Художник не ответил. Он просто встал и указал на натюрморт с тушей забитого быка, где красота и разнообразие фактуры являли какой-то дикий контраст с уродливостью сюжета, а потрясающе богатые красные, кремовые и пунцовые тона придавали подлинную осязаемость сырому мясу, сухожилиям, костям и мертвому жиру.
— Разве это не напоминает распятие, вернее сказать, висящего на кресте Иисуса? В сущности, это то же самое, только в более низком плане. Те же плоть и кровь… И вот это мы едим.
«Еще несколько шагов в том же направлении, и ты кончишь, как Гертье Диркс», — подумал врач.
— Зачем вы ограничиваете себя двумя свечами? — вслух сказал он. — Много вы этим не сэкономите, а глаза и настроение себе портите.
— Это Хендрикье придумала экономить на свечах. И начала она с кухни и маленькой гостиной. — Рембрандт взъерошил и без того растрепанные волосы. — Она хотела приберечь их, чтобы у меня здесь было светло, но теперь я понял, что свечи мне не нужны или, во всяком случае, их нужно очень мало. Когда я не пишу, предпочитаю сидеть в темноте.
— Это безумие!
— Безусловно. Должен признаться: я вообще во многом безумен. Например, работаю, как безумный. Сами видите, — Рембрандт мрачно и без всякого чувства гордости указал головой на выставку, разложенную перед ним. — Это не все — там, у стены, стоят другие. Я никогда еще не писал с такой быстротой.
— Так не время ли остановиться и отдохнуть?
— Отдохнуть? Да разве я могу?
— Ян и Грета предлагают вам приехать в Эймонд и пожить у них. — Тюльп вытащил из кармана письмо, не сожалея больше о том, что привез его, и находя в нем только один недостаток — то, что это было всего лишь письмо; но художник, не дав себе труда распечатать конверт, сунул его в карман штанов. — Пожалуй, вам следует поехать. Возможно, это пойдет вам на пользу.
— На пользу?
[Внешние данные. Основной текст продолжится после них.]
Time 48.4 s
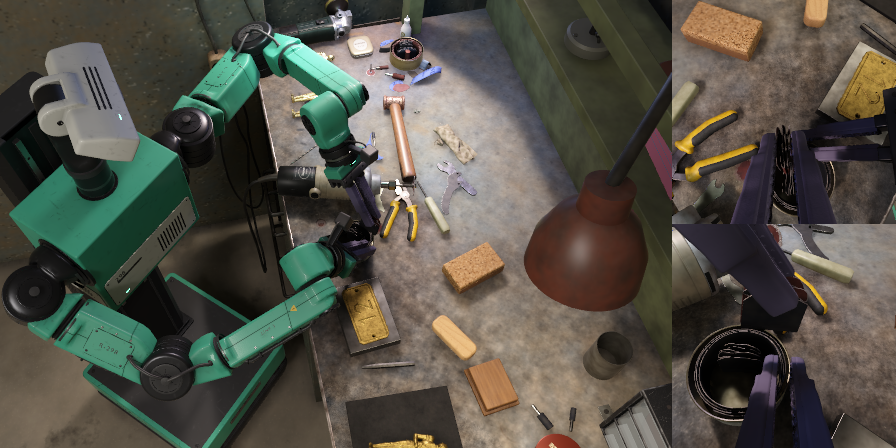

Боже милостивый! Отдых в деревне, пикники, прогулки, веселые ужины и всякое прочее… — Рембрандт спохватился, и бранное слово не успело сорваться у него с языка. — Нет уж, с вашего позволения, я останусь здесь, пока меня не вышвырнут.
— Допускаю, что лично вас это не пугает. Но Хендрикье и Титусу будет, по-моему, тяжело. Им лучше бы при этом не присутствовать.
— Вот пусть и отправляются куда угодно, — гневно и презрительно отозвался художник. — Кто их держит? Пусть убираются в Эймонд или в другое место. Скатертью дорога!
— Но без вас они не поедут, и вы это знаете.
— Ну и дураки! Я только и мечтаю, чтобы меня оставили одного.
Художник говорил правду: это подтверждали и картины и сам их создатель, грязный, полный ненависти, умышленно отталкивающий всех и столь же мало общительный, как зверь, в которого всадили копье. Самому доктору тоже было бы лучше убраться отсюда — его особа раздражала хозяина, но Тюльп хотел уйти так, чтобы уход его не прозвучал упреком: он понимал, что его уязвленное самолюбие — пустяк в сравнении с сознанием одиночества, отверженности и позора.
— Я понимаю вас, — согласился он. — Это была мысль детей, Яна и Греты; я же был обязан передать вам письмо. Если я могу чем-нибудь вам помочь… Впрочем, я говорю глупости: ничего я не могу. — Тюльп взял свечу и, пробираясь между великолепными и жуткими полотнами, добавил: — Но если понадоблюсь, присылайте за мной.
— Погодите немного. Я хочу поблагодарить вас.
— За что?
— Право, не знаю. За то, что вас, одного из тысячи, не тошнит при виде вот таких картин.
— За это не благодарят.
— Я держусь другого мнения. Спокойной ночи, Николас!
Рембрандт не часто обращался к Тюльпу по имени: обычно он называл его «доктор» или «господин бургомистр», причем в последние годы произносил эти слова все более иронически. Но вернуться назад и обнять его было явно невозможно, и врач лишь задержался на пороге, чтобы коротко и не поворачивая головы бросить в ответ:
— Спокойной ночи!
Свет свечи, падавший перед Тюльпом на лестницу, выхватил из темноты Титуса, сидевшего на нижней ступеньке, озарил бледное поднятое вверх лицо, зажег огненные кудри.